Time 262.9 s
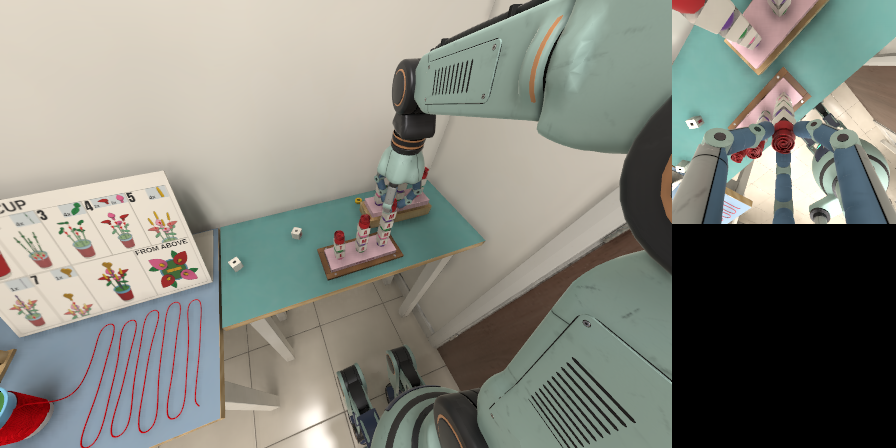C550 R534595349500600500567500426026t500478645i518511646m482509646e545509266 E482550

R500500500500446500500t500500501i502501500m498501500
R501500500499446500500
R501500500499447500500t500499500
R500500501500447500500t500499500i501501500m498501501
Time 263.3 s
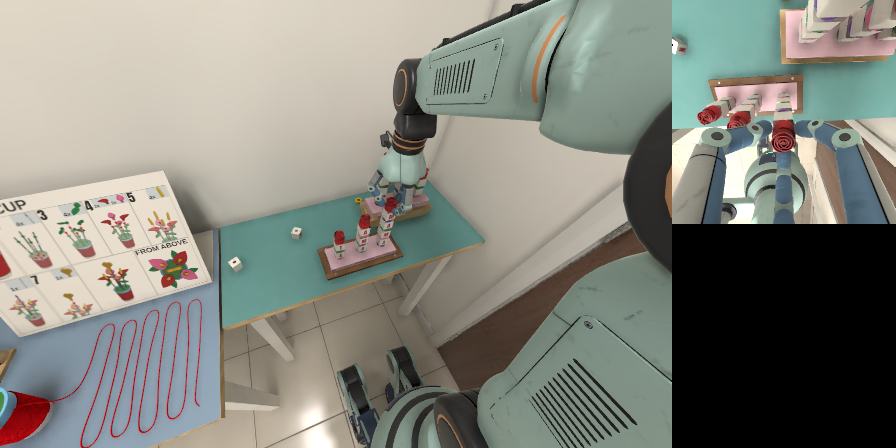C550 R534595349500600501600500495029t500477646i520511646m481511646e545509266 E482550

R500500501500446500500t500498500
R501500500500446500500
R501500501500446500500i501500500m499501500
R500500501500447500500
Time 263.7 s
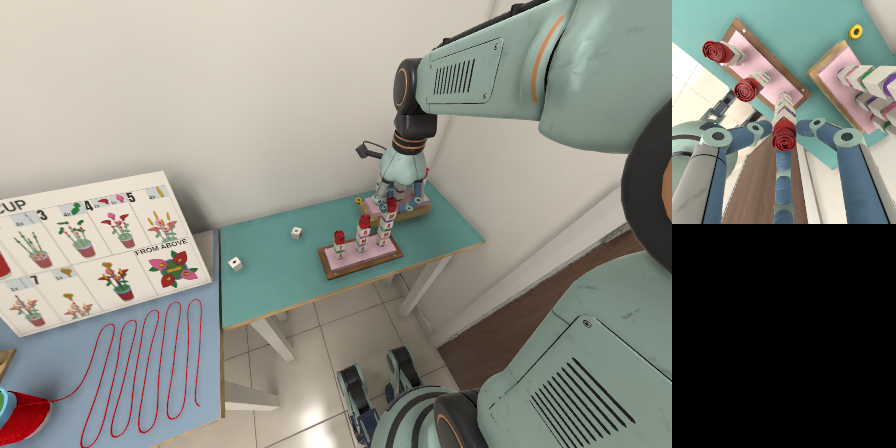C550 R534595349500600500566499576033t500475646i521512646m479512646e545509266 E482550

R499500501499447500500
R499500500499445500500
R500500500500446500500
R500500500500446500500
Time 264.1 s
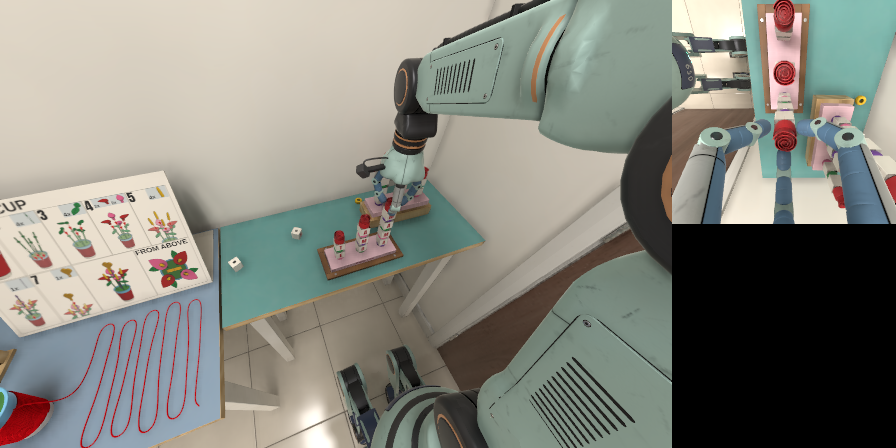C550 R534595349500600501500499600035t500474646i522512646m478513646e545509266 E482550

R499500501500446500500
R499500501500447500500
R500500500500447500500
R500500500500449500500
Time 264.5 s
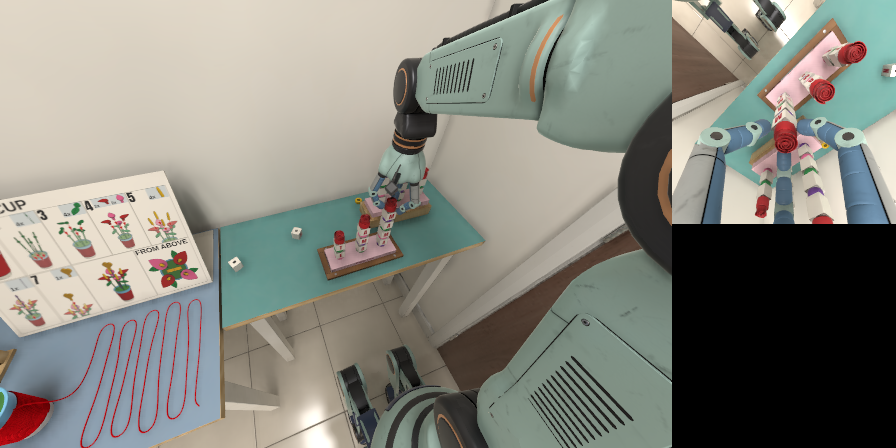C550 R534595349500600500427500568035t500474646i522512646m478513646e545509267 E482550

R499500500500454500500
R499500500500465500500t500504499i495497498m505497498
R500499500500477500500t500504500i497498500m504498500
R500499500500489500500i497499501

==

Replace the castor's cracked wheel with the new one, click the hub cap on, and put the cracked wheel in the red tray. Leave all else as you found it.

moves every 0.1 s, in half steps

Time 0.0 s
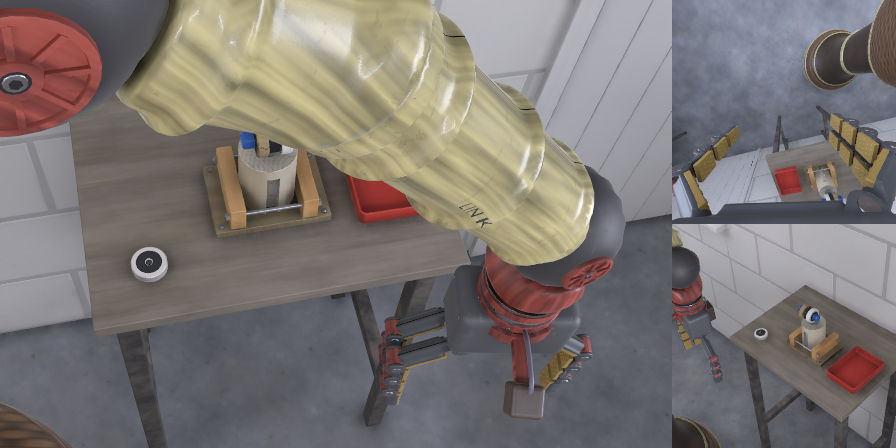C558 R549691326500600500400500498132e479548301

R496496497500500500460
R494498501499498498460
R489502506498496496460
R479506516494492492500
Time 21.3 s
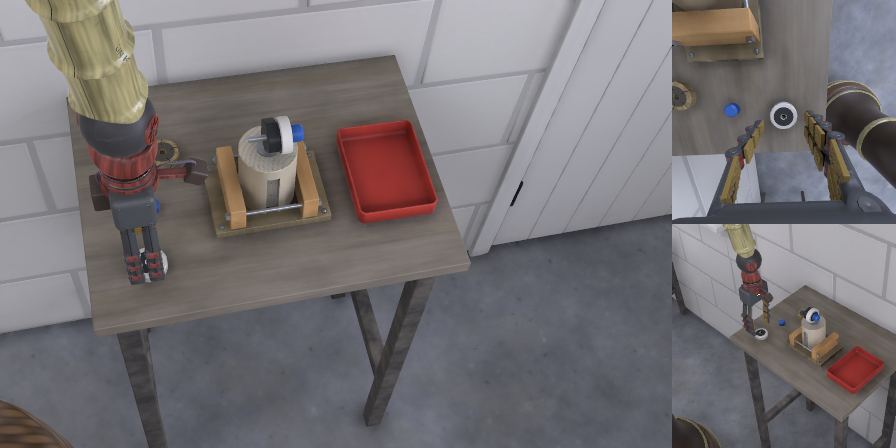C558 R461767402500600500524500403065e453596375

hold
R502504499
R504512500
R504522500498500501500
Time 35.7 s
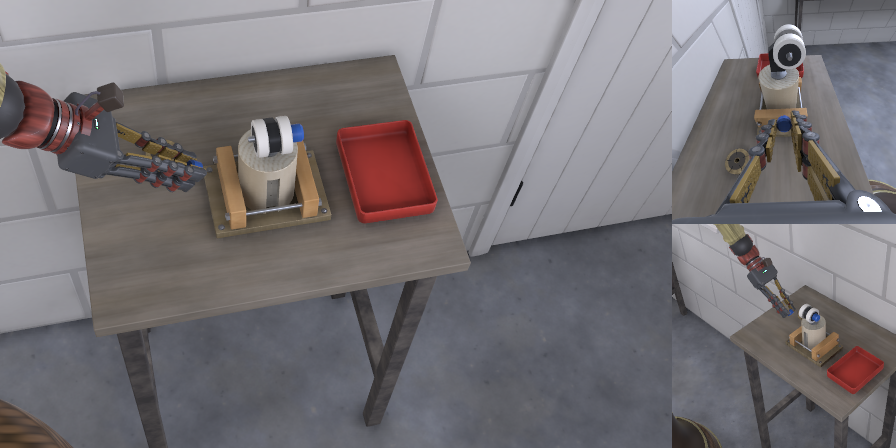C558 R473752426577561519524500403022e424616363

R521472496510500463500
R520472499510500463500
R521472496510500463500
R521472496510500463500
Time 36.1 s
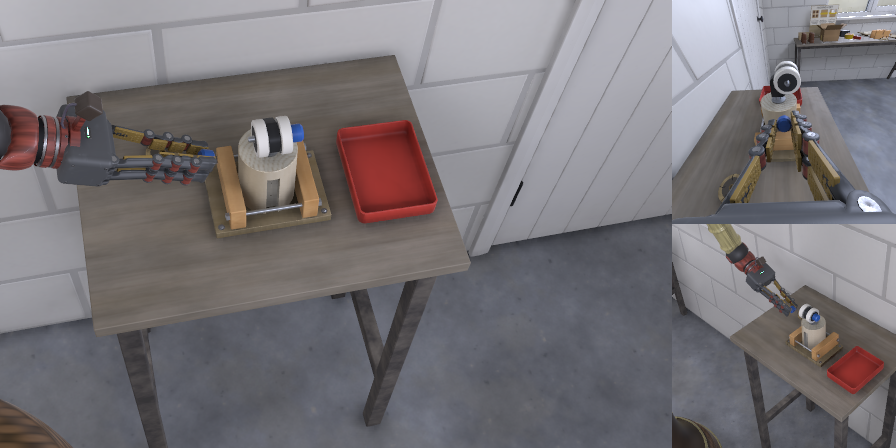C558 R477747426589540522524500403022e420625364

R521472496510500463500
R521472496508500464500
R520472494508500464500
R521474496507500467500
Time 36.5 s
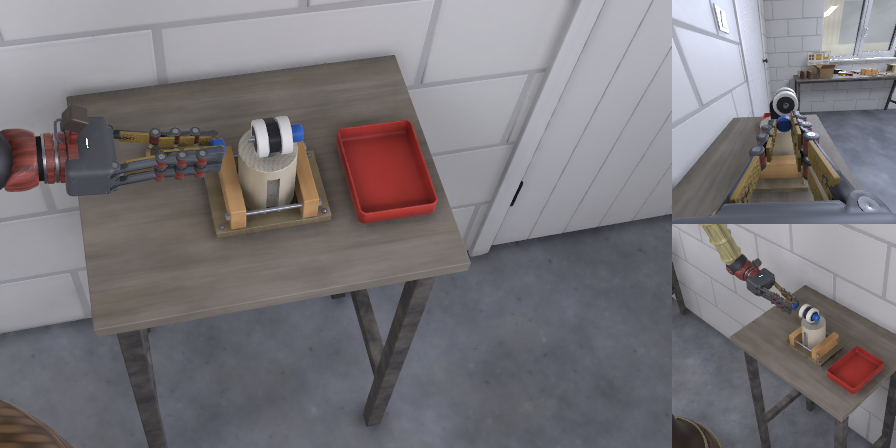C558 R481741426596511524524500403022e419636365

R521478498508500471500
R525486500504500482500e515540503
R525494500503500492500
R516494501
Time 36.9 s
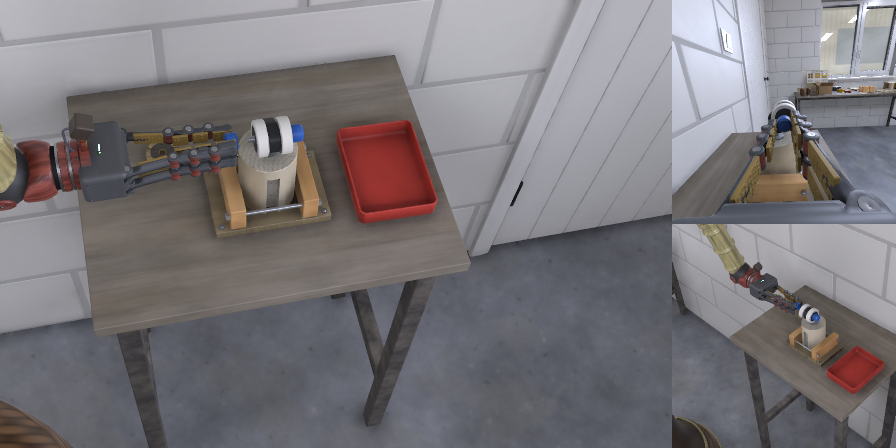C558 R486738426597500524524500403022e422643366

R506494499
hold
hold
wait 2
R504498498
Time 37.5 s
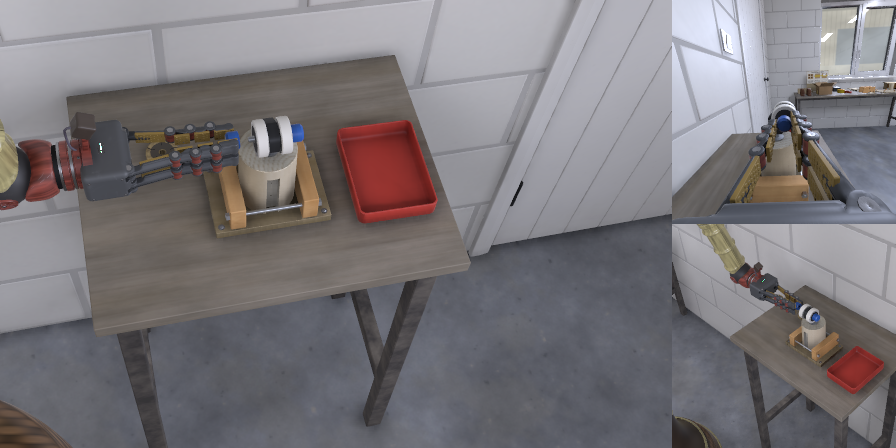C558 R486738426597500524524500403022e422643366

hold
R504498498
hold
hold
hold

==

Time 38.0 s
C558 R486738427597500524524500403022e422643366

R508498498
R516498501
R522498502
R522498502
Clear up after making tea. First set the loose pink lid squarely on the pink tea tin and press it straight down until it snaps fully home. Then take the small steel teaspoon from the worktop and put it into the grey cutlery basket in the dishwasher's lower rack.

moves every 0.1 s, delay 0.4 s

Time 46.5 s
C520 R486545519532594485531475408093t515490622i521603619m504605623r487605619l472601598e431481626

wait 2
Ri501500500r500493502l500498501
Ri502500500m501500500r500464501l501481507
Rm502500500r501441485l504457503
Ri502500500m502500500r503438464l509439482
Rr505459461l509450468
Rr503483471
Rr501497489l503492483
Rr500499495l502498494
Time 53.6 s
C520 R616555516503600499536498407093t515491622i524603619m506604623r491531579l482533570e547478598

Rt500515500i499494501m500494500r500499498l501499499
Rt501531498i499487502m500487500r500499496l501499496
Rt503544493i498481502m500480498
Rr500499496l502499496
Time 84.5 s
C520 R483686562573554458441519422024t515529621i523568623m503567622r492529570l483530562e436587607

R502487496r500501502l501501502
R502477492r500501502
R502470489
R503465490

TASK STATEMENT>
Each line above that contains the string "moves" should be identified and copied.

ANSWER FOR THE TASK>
moves every 0.1 s, in half steps
moves every 0.1 s, delay 0.4 s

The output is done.